Courses: Useful illustration of bioaccessibility’s modulating effect on heavy-metal exposure assessment, and of geographic variation in baby-cereal Al (Brazilian multicereals 7-8 mg/kg vs French TDS broad cereal mean 0.63 mg/kg).
App: Supports rice-based and non-rice baby-cereal Al contamination_profile values; flag bioaccessibility as a future modeling input.
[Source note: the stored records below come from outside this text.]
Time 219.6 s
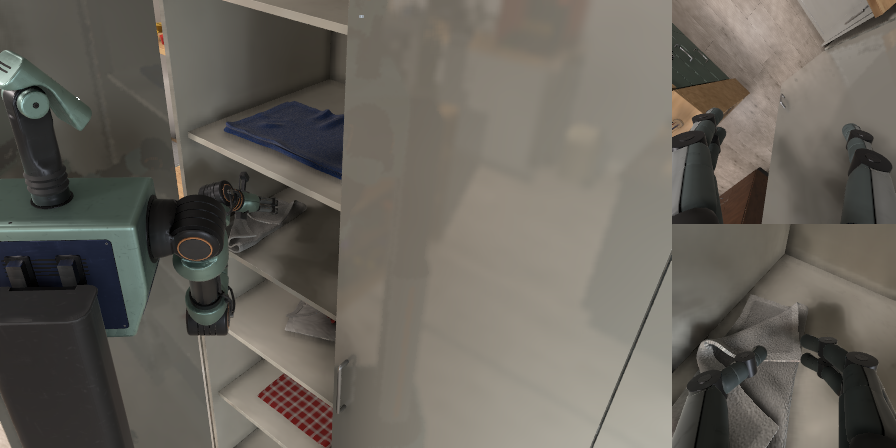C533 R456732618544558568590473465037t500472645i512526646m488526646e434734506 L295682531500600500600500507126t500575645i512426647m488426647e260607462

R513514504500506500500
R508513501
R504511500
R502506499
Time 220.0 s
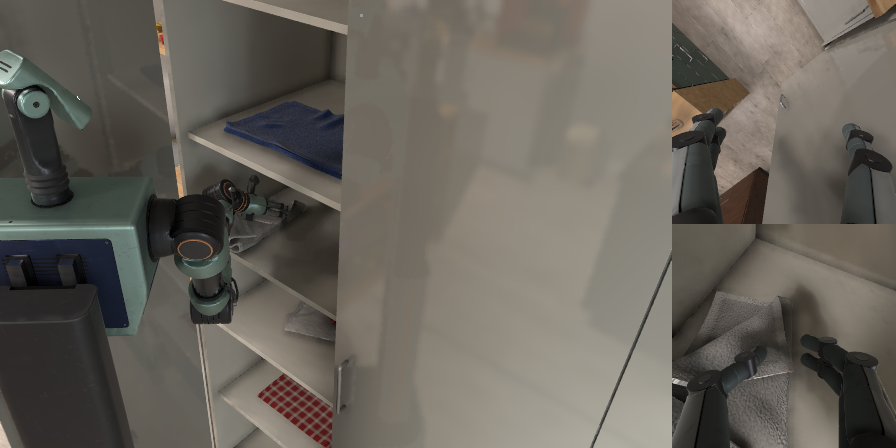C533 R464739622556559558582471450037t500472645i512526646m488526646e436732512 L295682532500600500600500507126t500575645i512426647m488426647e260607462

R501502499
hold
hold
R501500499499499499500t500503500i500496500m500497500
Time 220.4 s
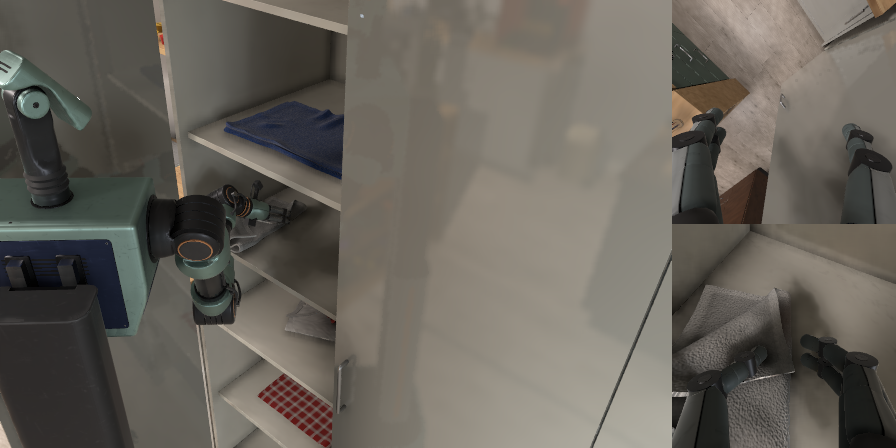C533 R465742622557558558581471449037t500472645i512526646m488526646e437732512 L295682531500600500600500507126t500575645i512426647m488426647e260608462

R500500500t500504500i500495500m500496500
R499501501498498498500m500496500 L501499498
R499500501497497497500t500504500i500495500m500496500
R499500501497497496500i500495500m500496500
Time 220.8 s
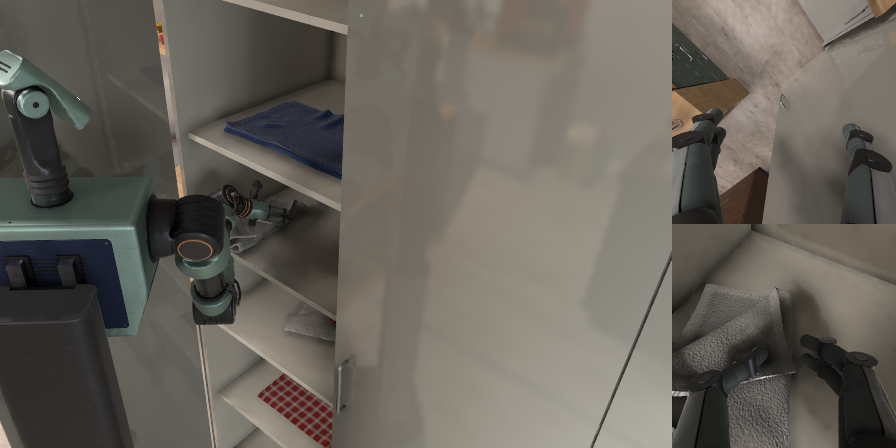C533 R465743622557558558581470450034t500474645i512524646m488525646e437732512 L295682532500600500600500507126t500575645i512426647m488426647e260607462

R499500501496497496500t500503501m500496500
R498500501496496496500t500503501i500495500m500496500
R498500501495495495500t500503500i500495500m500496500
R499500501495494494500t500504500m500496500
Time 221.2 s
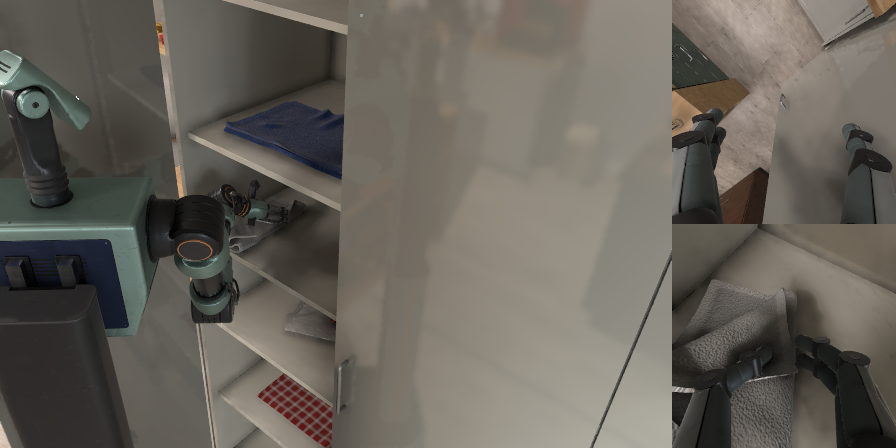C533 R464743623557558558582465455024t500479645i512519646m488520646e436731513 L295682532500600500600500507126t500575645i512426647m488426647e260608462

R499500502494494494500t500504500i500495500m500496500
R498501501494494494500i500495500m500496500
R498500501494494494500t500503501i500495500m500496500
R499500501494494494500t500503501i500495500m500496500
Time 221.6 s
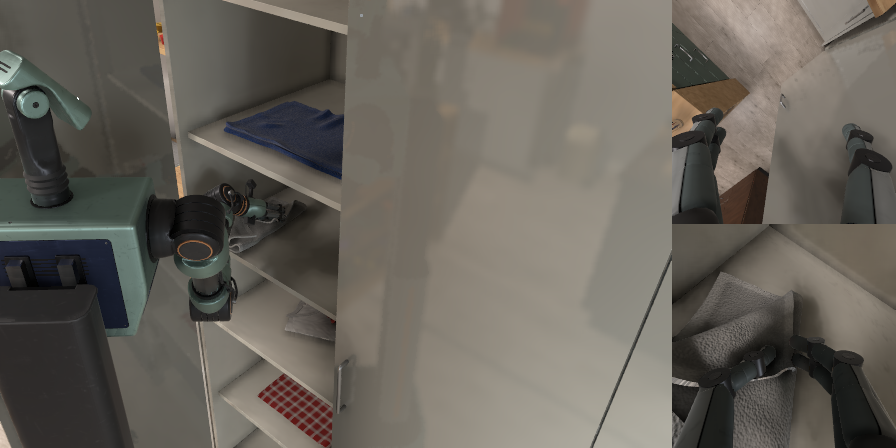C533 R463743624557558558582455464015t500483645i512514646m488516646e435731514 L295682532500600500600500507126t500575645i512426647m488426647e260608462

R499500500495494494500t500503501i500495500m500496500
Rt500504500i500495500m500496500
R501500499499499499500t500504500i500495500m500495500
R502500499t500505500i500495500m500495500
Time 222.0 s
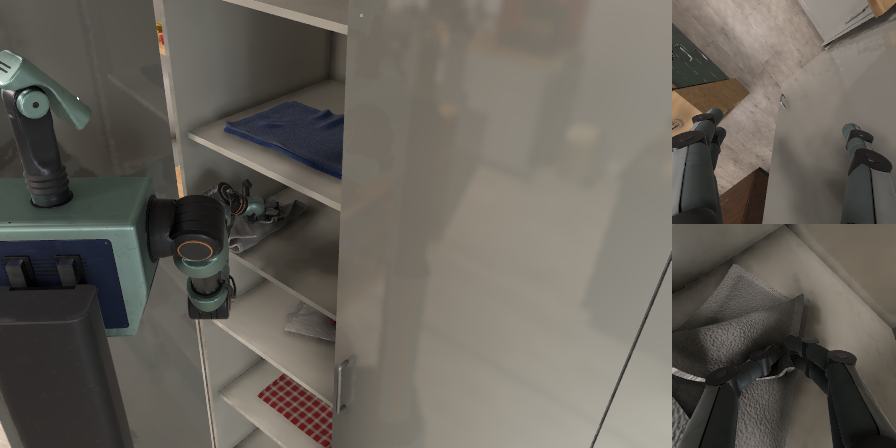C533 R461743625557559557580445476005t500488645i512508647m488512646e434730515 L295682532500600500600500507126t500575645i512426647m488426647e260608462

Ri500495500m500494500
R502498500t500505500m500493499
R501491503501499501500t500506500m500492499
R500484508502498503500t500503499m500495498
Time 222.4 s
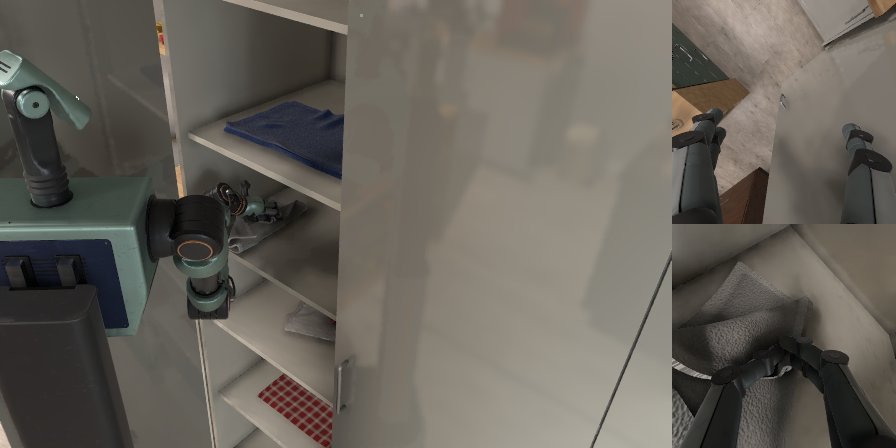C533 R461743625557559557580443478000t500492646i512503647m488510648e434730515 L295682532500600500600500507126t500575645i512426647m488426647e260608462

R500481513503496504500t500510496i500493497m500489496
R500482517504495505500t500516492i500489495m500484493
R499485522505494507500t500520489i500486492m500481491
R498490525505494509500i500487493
Microbiome: No direct microbiome endpoint, though the authors discuss antinutritional factors (phytates, fiber) reducing Al bioaccessibility — a potential gut-microbiome-mediated mechanism.
Provenance Notes
Karen externally fetched this paper on 2026-05-09 and dropped it at raw/external-fetch/depaiva2020.pdf. The paper was substituted from the wishlist’s Al-baby-cereal slot (originally Filippini 2020 PMID 32247442 was queued; de Paiva 2020 covers the same gap with Brazilian instead of European data). Published in Food Research International under standard Elsevier paywall; author-shared copy used internally only. Wiki cites the article record (DOI 10.1016/j.foodres.2019.108965).